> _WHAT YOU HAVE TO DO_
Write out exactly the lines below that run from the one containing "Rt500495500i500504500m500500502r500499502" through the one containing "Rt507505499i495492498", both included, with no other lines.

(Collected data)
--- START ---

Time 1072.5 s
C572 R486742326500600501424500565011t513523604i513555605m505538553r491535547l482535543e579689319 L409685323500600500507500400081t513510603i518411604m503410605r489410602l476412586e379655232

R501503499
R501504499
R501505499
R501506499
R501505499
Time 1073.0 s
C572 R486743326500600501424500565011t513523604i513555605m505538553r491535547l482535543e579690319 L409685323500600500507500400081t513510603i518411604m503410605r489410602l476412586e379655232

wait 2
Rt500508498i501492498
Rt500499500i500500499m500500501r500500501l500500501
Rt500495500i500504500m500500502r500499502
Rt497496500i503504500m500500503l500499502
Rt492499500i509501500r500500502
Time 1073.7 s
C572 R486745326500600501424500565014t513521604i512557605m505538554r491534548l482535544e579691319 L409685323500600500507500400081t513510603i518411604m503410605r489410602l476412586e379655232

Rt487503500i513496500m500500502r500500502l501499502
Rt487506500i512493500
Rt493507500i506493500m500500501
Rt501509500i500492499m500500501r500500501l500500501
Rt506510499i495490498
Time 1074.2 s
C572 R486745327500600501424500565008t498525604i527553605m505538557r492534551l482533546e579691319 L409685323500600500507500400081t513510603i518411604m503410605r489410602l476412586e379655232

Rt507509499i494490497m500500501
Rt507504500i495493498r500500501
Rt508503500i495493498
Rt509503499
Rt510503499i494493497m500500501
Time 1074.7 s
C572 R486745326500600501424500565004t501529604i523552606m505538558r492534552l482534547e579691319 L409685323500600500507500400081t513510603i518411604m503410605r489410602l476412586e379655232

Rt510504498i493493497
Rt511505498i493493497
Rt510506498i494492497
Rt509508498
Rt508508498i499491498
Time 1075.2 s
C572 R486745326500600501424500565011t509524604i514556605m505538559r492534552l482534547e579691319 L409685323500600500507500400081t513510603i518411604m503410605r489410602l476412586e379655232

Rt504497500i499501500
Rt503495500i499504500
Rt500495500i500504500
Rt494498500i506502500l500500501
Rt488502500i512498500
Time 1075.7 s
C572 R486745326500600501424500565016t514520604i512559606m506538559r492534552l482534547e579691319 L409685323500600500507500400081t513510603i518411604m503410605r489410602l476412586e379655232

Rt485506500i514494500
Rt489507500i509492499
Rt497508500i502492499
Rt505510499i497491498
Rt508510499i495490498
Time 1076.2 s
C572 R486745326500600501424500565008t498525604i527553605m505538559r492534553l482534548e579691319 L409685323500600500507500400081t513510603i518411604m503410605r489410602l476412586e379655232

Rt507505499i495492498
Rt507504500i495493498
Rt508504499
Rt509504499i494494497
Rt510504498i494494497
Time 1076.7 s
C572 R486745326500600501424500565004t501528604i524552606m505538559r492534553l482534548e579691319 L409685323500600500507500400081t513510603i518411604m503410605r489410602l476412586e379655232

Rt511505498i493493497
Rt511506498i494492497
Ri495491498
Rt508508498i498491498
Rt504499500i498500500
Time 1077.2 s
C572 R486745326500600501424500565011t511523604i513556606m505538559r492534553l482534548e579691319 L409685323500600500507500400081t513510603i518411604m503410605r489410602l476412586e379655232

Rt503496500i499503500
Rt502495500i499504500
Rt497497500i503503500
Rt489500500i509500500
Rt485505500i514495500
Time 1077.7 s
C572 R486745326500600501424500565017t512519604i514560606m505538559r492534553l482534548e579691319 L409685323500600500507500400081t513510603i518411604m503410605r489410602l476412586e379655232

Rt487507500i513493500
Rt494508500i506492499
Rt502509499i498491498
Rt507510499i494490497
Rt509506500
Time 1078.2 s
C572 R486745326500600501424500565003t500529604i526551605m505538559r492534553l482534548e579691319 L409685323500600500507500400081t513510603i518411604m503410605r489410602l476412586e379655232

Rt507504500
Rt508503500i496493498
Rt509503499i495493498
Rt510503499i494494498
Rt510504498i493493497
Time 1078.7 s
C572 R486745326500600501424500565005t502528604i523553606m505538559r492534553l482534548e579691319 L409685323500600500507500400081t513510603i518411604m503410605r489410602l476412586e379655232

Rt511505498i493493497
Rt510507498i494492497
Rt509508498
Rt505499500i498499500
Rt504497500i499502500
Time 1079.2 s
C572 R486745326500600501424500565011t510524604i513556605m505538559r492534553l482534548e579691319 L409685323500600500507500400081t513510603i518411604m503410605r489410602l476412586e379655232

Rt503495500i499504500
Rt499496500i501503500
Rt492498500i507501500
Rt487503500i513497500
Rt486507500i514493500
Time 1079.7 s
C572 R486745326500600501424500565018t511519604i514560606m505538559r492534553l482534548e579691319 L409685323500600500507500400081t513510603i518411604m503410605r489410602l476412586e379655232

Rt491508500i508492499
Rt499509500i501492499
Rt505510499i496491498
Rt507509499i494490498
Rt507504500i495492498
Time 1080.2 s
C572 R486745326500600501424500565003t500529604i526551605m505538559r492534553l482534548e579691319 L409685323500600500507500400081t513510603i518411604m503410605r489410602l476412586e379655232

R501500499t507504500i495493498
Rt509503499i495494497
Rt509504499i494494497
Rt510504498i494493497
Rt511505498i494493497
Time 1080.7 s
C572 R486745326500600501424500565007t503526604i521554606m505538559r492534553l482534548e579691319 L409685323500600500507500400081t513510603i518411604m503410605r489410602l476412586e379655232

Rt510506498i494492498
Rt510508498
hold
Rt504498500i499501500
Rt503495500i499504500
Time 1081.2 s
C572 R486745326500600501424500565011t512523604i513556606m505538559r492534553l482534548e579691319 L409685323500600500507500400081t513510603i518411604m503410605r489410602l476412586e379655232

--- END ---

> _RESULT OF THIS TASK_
Rt500495500i500504500m500500502r500499502
Rt497496500i503504500m500500503l500499502
Rt492499500i509501500r500500502
Time 1073.7 s
C572 R486745326500600501424500565014t513521604i512557605m505538554r491534548l482535544e579691319 L409685323500600500507500400081t513510603i518411604m503410605r489410602l476412586e379655232

Rt487503500i513496500m500500502r500500502l501499502
Rt487506500i512493500
Rt493507500i506493500m500500501
Rt501509500i500492499m500500501r500500501l500500501
Rt506510499i495490498
Time 1074.2 s
C572 R486745327500600501424500565008t498525604i527553605m505538557r492534551l482533546e579691319 L409685323500600500507500400081t513510603i518411604m503410605r489410602l476412586e379655232

Rt507509499i494490497m500500501
Rt507504500i495493498r500500501
Rt508503500i495493498
Rt509503499
Rt510503499i494493497m500500501
Time 1074.7 s
C572 R486745326500600501424500565004t501529604i523552606m505538558r492534552l482534547e579691319 L409685323500600500507500400081t513510603i518411604m503410605r489410602l476412586e379655232

Rt510504498i493493497
Rt511505498i493493497
Rt510506498i494492497
Rt509508498
Rt508508498i499491498
Time 1075.2 s
C572 R486745326500600501424500565011t509524604i514556605m505538559r492534552l482534547e579691319 L409685323500600500507500400081t513510603i518411604m503410605r489410602l476412586e379655232

Rt504497500i499501500
Rt503495500i499504500
Rt500495500i500504500
Rt494498500i506502500l500500501
Rt488502500i512498500
Time 1075.7 s
C572 R486745326500600501424500565016t514520604i512559606m506538559r492534552l482534547e579691319 L409685323500600500507500400081t513510603i518411604m503410605r489410602l476412586e379655232

Rt485506500i514494500
Rt489507500i509492499
Rt497508500i502492499
Rt505510499i497491498
Rt508510499i495490498
Time 1076.2 s
C572 R486745326500600501424500565008t498525604i527553605m505538559r492534553l482534548e579691319 L409685323500600500507500400081t513510603i518411604m503410605r489410602l476412586e379655232

Rt507505499i495492498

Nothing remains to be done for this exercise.